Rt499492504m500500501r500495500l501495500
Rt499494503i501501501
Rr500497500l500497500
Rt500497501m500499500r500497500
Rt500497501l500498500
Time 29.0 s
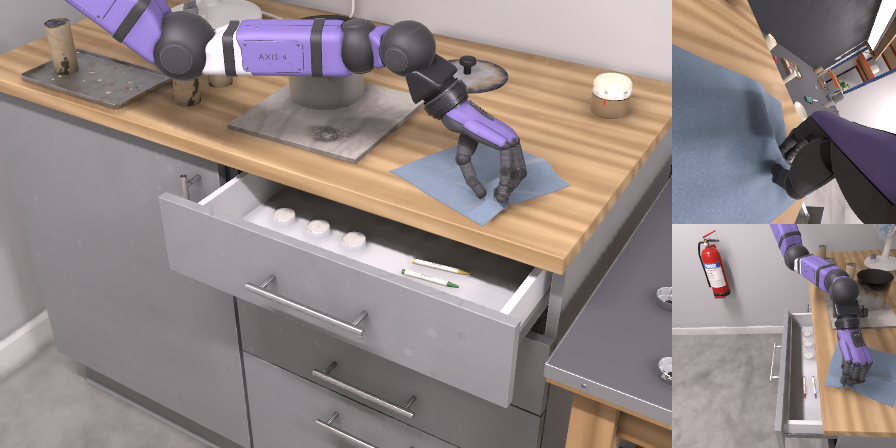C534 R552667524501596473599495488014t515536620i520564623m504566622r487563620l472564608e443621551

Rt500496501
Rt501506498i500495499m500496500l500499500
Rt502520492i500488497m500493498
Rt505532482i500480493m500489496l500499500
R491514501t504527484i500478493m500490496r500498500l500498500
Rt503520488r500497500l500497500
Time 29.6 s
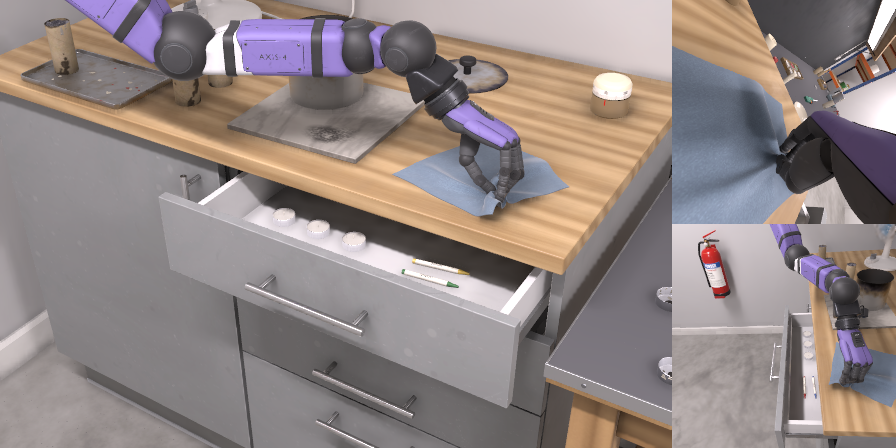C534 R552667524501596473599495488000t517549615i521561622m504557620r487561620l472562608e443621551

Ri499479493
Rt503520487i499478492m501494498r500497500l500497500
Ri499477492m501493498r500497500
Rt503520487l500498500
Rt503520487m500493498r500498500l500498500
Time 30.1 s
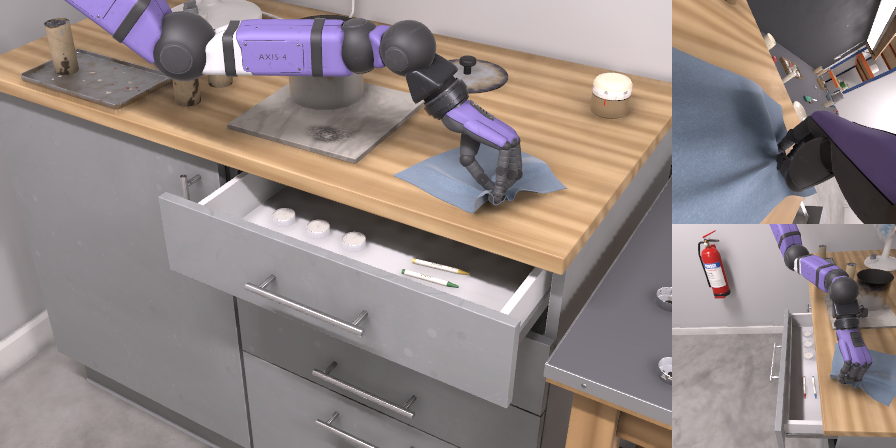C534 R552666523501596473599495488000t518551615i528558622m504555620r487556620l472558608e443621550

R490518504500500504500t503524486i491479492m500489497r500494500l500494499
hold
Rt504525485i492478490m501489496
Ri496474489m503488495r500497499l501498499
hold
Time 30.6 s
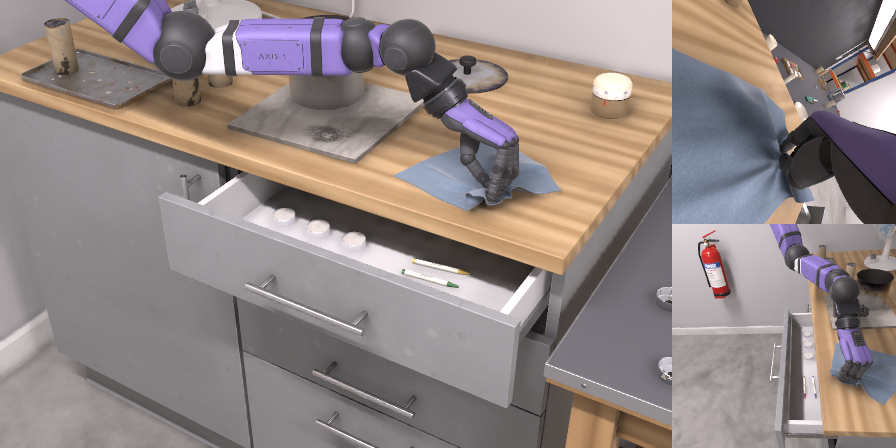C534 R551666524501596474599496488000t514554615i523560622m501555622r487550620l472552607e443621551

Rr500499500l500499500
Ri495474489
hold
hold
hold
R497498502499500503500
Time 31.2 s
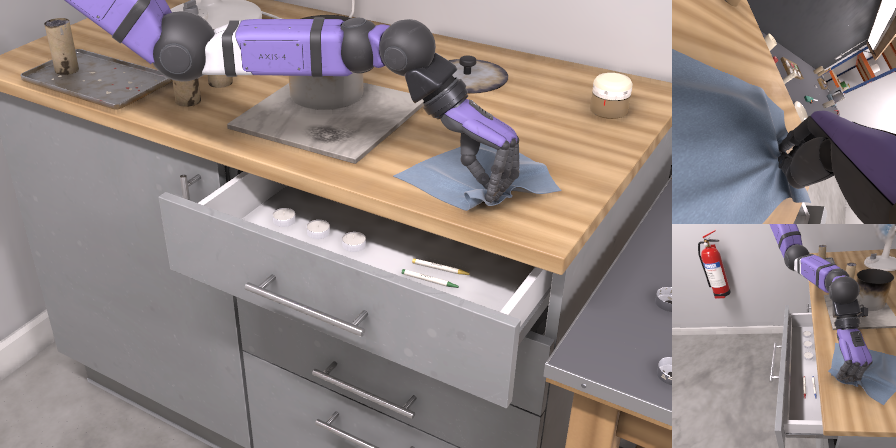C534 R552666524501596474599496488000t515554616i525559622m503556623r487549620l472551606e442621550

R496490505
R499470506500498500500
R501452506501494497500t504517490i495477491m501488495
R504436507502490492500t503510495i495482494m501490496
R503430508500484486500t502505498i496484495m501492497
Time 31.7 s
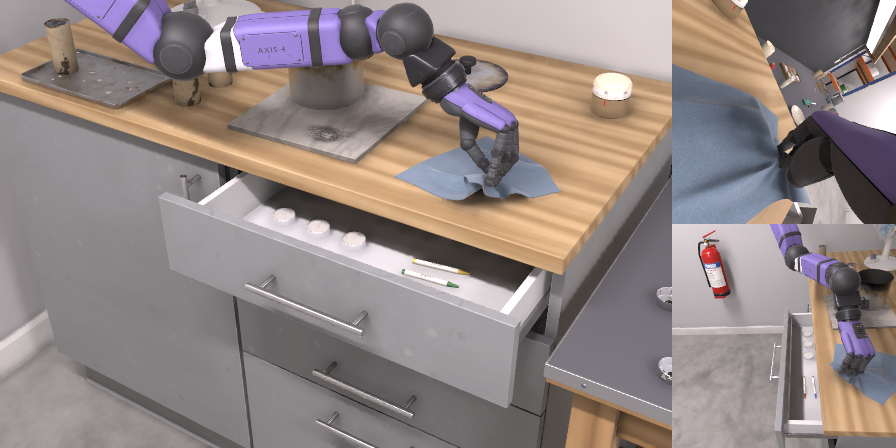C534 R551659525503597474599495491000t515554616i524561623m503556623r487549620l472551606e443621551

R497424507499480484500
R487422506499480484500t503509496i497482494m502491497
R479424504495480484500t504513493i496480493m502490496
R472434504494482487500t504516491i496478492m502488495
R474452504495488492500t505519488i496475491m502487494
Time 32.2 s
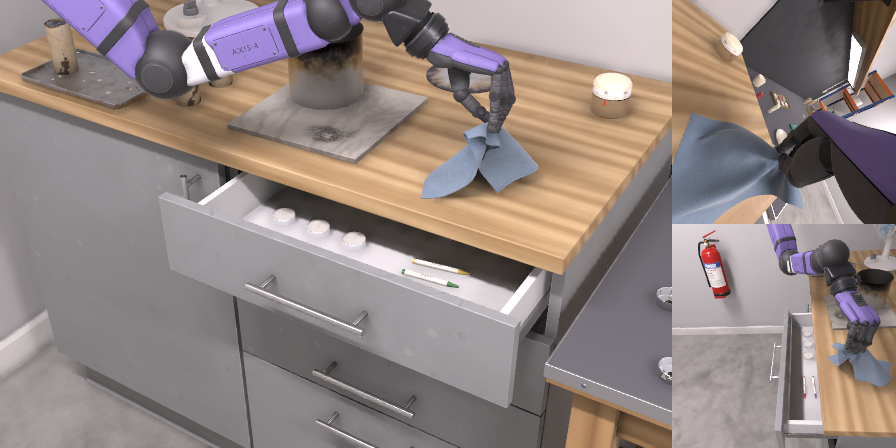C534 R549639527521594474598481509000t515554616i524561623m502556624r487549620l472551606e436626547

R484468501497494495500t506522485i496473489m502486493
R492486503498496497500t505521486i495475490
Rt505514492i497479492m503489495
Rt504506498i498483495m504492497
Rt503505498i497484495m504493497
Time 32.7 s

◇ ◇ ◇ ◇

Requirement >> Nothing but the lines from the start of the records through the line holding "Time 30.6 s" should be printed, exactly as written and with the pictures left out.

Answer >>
Rt499492504m500500501r500495500l501495500
Rt499494503i501501501
Rr500497500l500497500
Rt500497501m500499500r500497500
Rt500497501l500498500
Time 29.0 s
C534 R552667524501596473599495488014t515536620i520564623m504566622r487563620l472564608e443621551

Rt500496501
Rt501506498i500495499m500496500l500499500
Rt502520492i500488497m500493498
Rt505532482i500480493m500489496l500499500
R491514501t504527484i500478493m500490496r500498500l500498500
Rt503520488r500497500l500497500
Time 29.6 s
C534 R552667524501596473599495488000t517549615i521561622m504557620r487561620l472562608e443621551

Ri499479493
Rt503520487i499478492m501494498r500497500l500497500
Ri499477492m501493498r500497500
Rt503520487l500498500
Rt503520487m500493498r500498500l500498500
Time 30.1 s
C534 R552666523501596473599495488000t518551615i528558622m504555620r487556620l472558608e443621550

R490518504500500504500t503524486i491479492m500489497r500494500l500494499
hold
Rt504525485i492478490m501489496
Ri496474489m503488495r500497499l501498499
hold
Time 30.6 s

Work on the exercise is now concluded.